Court rejects injured employee's claim arising out of Palace Brawl
Julie Socia sued two Indiana Pacers, Jermaine O'Neal and David Harrison, after she was struck in the head by a thrown chair. As most of the sporting world knows, a 2004 game between the PIstons and Pacers was canceled after the teams, and then spectators, became embroiled in a fracas that caused several injuries. Socia was employed at the Palace and was engaged to provide crowd control as the Pacers left the arena's playing floor. She argued that O'Neal and Harrison re-engaged with the rowdy spectators while leaving the floor and provoked the chair-throwing incident that caused her injury.The Appeals Court affirmed the trial court's dismissal of Socia's legal action without deciding whether the two players had, in fact, acted in the manner Socia alleged. The Courts concluded that regardless of their own behavior while exiting the arena, the two players were not responsible for the criminal behavior of the "fan" who threw the chair. Although Socia's attorneys argued that the players' conduct was manifestly reckless and grossly negligent, the Court ruled as a matter of public policy that they did not "cause" Socia's injury because they "owed her no duty."

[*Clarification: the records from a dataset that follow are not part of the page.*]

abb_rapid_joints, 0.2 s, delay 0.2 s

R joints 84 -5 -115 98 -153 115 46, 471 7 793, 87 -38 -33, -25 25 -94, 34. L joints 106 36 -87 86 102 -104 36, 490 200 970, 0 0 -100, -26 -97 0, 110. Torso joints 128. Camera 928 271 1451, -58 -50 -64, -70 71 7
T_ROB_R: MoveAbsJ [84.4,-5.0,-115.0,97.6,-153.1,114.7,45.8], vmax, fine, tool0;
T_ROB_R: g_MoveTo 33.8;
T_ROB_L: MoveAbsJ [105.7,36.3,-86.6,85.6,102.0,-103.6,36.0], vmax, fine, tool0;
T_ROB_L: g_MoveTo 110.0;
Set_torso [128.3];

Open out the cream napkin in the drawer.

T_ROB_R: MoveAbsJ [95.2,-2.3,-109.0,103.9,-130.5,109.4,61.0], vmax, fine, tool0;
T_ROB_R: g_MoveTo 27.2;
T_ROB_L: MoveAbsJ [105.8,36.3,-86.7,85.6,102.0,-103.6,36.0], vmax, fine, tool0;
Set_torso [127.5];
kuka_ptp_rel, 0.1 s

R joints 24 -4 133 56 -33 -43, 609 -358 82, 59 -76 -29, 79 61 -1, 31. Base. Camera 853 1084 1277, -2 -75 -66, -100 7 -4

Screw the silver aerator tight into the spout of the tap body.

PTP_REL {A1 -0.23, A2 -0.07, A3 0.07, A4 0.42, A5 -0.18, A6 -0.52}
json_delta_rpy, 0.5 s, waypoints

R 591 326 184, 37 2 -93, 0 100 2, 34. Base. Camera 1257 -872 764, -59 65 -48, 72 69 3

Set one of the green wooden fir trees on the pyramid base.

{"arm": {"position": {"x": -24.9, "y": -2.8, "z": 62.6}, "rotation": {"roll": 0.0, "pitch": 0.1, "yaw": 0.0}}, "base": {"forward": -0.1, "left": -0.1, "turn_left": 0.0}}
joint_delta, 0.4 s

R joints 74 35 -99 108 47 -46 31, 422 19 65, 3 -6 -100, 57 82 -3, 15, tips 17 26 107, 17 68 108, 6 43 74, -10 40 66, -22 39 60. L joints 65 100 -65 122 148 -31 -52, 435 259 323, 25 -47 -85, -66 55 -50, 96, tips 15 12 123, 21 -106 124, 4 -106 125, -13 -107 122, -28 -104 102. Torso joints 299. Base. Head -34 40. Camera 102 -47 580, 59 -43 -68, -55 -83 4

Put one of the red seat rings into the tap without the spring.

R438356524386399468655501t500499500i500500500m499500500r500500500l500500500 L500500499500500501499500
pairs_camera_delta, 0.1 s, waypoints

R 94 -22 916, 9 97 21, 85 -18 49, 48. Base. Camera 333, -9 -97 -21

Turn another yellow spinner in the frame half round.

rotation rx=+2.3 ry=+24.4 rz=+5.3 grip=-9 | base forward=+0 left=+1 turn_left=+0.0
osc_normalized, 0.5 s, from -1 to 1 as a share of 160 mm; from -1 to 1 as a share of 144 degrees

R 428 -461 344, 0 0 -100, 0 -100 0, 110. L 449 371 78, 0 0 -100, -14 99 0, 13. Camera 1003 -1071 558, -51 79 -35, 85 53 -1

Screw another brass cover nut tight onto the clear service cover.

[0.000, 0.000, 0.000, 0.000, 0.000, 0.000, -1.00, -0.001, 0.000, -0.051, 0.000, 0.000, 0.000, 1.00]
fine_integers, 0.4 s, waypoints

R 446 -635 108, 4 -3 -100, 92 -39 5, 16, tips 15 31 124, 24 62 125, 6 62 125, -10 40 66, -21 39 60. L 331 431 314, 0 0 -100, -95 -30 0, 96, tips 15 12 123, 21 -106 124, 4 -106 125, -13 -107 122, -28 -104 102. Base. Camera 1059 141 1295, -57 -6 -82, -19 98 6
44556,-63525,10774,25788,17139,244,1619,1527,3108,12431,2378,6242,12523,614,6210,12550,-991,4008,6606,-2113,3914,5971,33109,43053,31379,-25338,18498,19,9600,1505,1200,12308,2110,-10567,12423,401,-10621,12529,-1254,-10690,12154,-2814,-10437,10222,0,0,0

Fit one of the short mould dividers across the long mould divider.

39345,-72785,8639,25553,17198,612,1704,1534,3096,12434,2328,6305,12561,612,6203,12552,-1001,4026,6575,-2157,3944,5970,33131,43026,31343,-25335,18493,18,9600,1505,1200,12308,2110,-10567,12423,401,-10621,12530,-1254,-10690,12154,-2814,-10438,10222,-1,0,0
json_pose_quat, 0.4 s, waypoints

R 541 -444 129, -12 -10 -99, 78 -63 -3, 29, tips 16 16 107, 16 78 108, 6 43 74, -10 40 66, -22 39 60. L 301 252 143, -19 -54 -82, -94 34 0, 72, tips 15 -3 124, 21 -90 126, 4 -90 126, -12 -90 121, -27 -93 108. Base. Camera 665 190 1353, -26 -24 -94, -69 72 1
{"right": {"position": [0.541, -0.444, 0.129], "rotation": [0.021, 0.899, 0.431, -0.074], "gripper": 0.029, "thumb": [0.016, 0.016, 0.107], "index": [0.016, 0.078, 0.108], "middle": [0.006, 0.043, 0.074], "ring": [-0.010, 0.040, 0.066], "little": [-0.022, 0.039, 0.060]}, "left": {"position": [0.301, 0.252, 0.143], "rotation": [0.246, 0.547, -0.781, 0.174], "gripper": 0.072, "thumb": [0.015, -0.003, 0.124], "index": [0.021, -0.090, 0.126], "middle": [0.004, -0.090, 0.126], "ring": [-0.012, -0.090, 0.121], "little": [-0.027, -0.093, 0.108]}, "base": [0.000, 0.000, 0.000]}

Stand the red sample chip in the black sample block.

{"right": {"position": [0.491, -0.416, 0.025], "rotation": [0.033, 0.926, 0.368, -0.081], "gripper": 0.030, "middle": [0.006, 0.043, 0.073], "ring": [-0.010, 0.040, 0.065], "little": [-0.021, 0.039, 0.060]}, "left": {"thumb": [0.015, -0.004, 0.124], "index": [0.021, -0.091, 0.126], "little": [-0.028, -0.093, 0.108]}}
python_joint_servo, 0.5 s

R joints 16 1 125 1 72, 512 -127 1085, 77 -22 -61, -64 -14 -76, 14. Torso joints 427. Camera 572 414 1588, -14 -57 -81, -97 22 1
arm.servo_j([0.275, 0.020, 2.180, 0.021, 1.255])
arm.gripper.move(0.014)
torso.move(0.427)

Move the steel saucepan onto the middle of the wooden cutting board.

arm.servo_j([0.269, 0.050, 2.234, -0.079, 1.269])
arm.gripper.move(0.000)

The Court relied upon this statement of the law, which is, frankly, a little incomprehensible [we quote it verbatim]: "Duty is requires the defendant to conform to a specific standard of conduct in order to protect others against unreasonable risks of harm." The Court resolved that Socia would have to document facts that showed that she had "entrusted her safety to the control of the defendants" in order to hold them responsible for another person's criminal act.
Seems to us that on some level, every day ordinary people entrust themselves to the safety of the people we come into contact with--in the sense that we trust they will behave resasonably. If my neighbor carelessly provokes third-parties into unsafe behavior by acting outrageously, he--not I--should bear the consequences of his outrageous behavior--at least to the extent that the perpetrator is not collectible. Quite honestly, criminal behavior is very much a part of our world. If it is foreseeable and preventable through the exercise of reasonable behavior, but instead occurs through another party's negligence, there is no justifiable public policy for insulating a negligent actor from responsibility. This is yet another outgrowth of the judicial activism fomented by the Engler Majority when they controlled the Michigan Supreme Court.